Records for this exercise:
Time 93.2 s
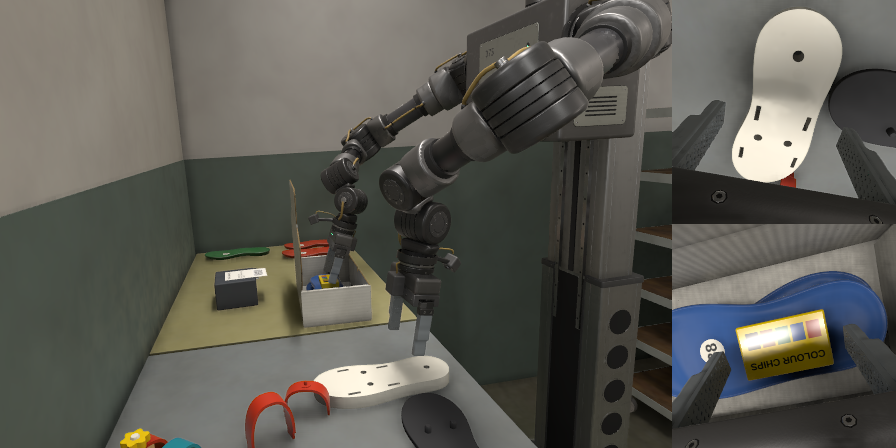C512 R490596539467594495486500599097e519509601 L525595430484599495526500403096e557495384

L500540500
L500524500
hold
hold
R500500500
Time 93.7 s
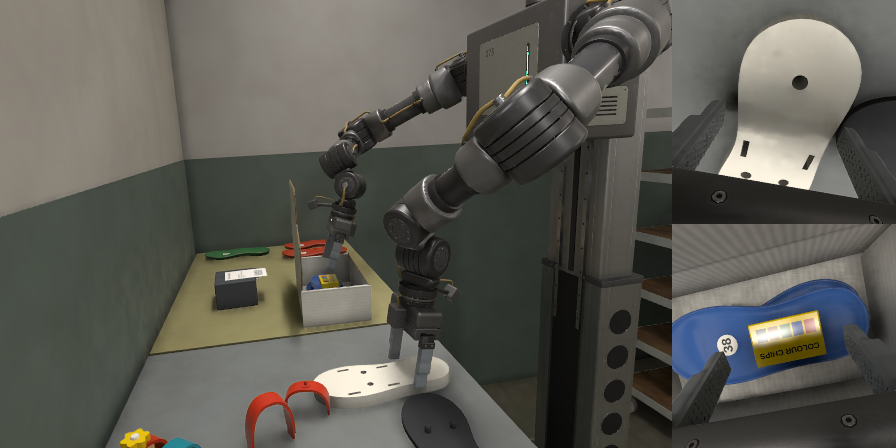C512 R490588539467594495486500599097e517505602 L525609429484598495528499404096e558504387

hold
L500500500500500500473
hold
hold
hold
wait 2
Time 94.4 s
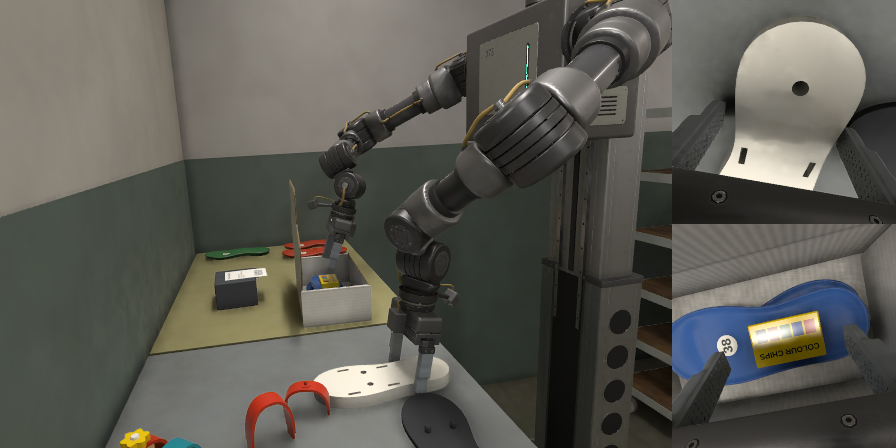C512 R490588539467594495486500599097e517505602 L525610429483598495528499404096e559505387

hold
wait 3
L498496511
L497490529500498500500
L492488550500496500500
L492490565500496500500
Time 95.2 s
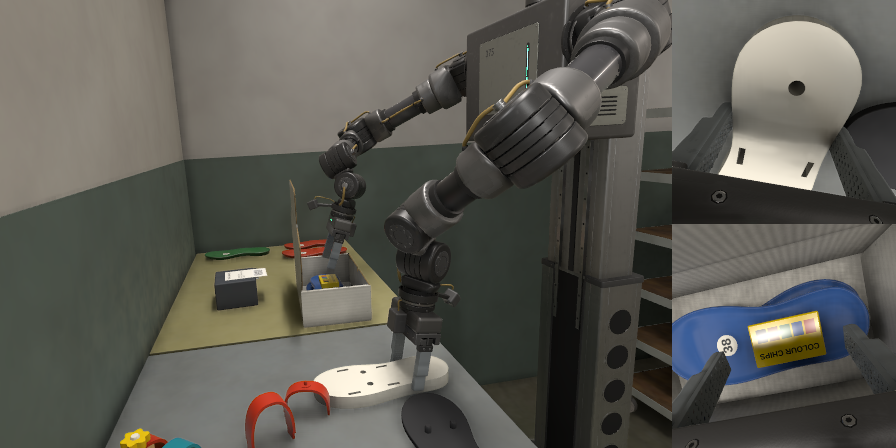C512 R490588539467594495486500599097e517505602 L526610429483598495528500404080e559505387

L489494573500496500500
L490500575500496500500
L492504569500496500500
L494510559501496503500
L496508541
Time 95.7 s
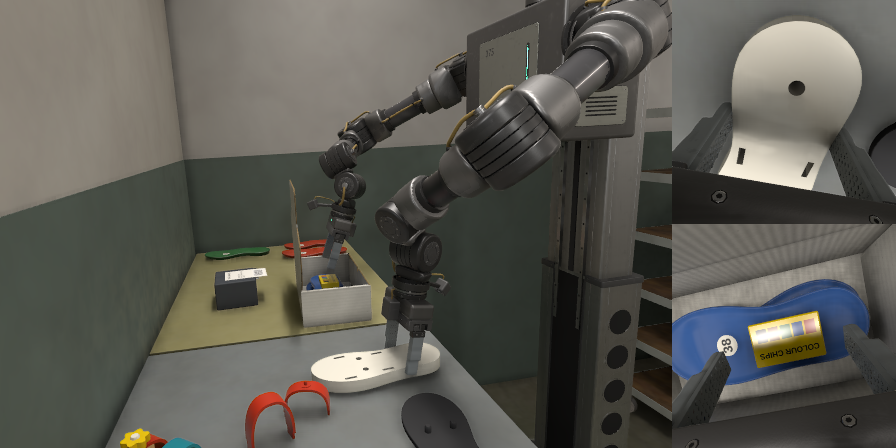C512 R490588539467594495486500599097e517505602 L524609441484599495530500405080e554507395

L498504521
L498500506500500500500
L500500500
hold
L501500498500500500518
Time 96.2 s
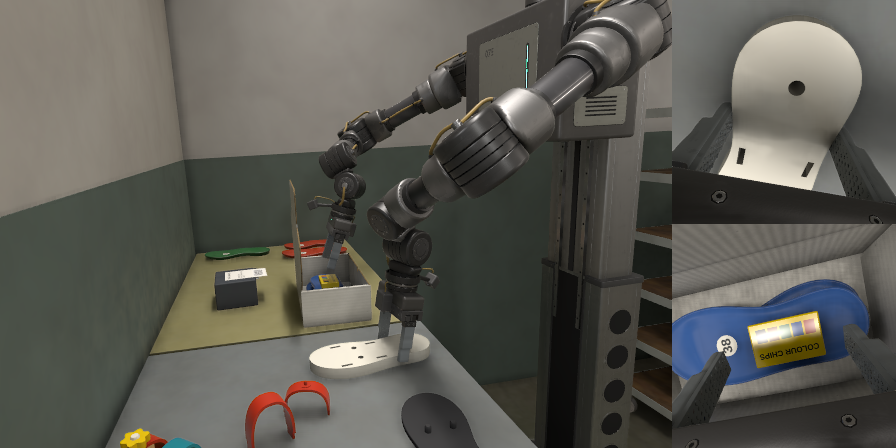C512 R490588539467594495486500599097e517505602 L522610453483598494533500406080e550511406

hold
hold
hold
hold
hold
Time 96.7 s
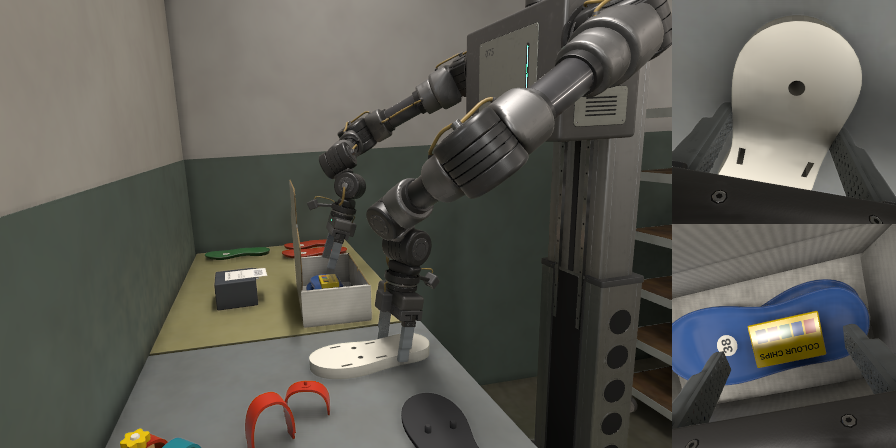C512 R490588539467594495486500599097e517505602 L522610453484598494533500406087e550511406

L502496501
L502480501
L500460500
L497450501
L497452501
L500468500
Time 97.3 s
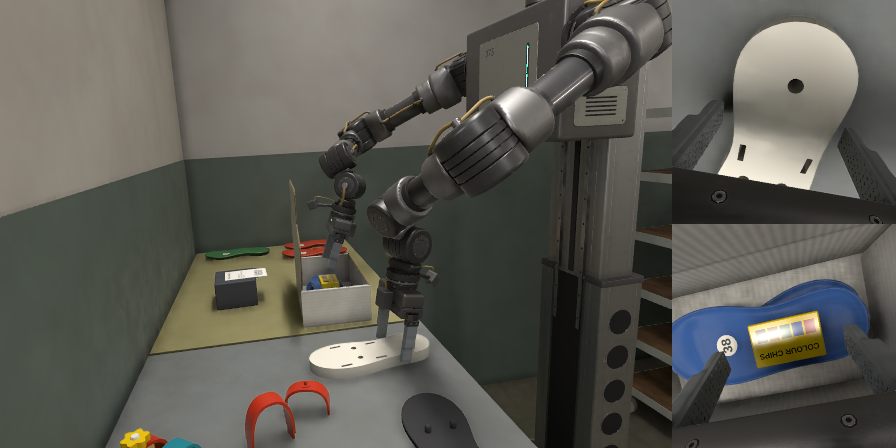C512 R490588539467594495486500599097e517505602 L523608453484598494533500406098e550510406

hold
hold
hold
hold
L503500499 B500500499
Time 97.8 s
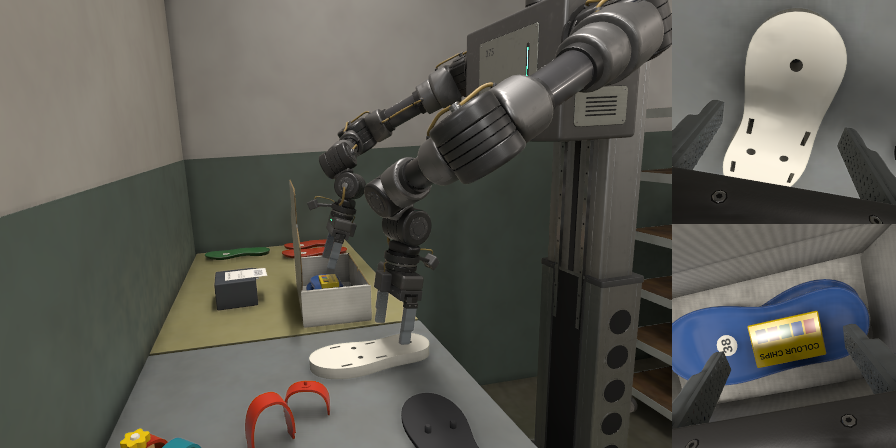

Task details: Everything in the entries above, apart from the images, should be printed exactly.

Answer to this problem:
Time 93.2 s
C512 R490596539467594495486500599097e519509601 L525595430484599495526500403096e557495384

L500540500
L500524500
hold
hold
R500500500
Time 93.7 s
C512 R490588539467594495486500599097e517505602 L525609429484598495528499404096e558504387

hold
L500500500500500500473
hold
hold
hold
wait 2
Time 94.4 s
C512 R490588539467594495486500599097e517505602 L525610429483598495528499404096e559505387

hold
wait 3
L498496511
L497490529500498500500
L492488550500496500500
L492490565500496500500
Time 95.2 s
C512 R490588539467594495486500599097e517505602 L526610429483598495528500404080e559505387

L489494573500496500500
L490500575500496500500
L492504569500496500500
L494510559501496503500
L496508541
Time 95.7 s
C512 R490588539467594495486500599097e517505602 L524609441484599495530500405080e554507395

L498504521
L498500506500500500500
L500500500
hold
L501500498500500500518
Time 96.2 s
C512 R490588539467594495486500599097e517505602 L522610453483598494533500406080e550511406

hold
hold
hold
hold
hold
Time 96.7 s
C512 R490588539467594495486500599097e517505602 L522610453484598494533500406087e550511406

L502496501
L502480501
L500460500
L497450501
L497452501
L500468500
Time 97.3 s
C512 R490588539467594495486500599097e517505602 L523608453484598494533500406098e550510406

hold
hold
hold
hold
L503500499 B500500499
Time 97.8 s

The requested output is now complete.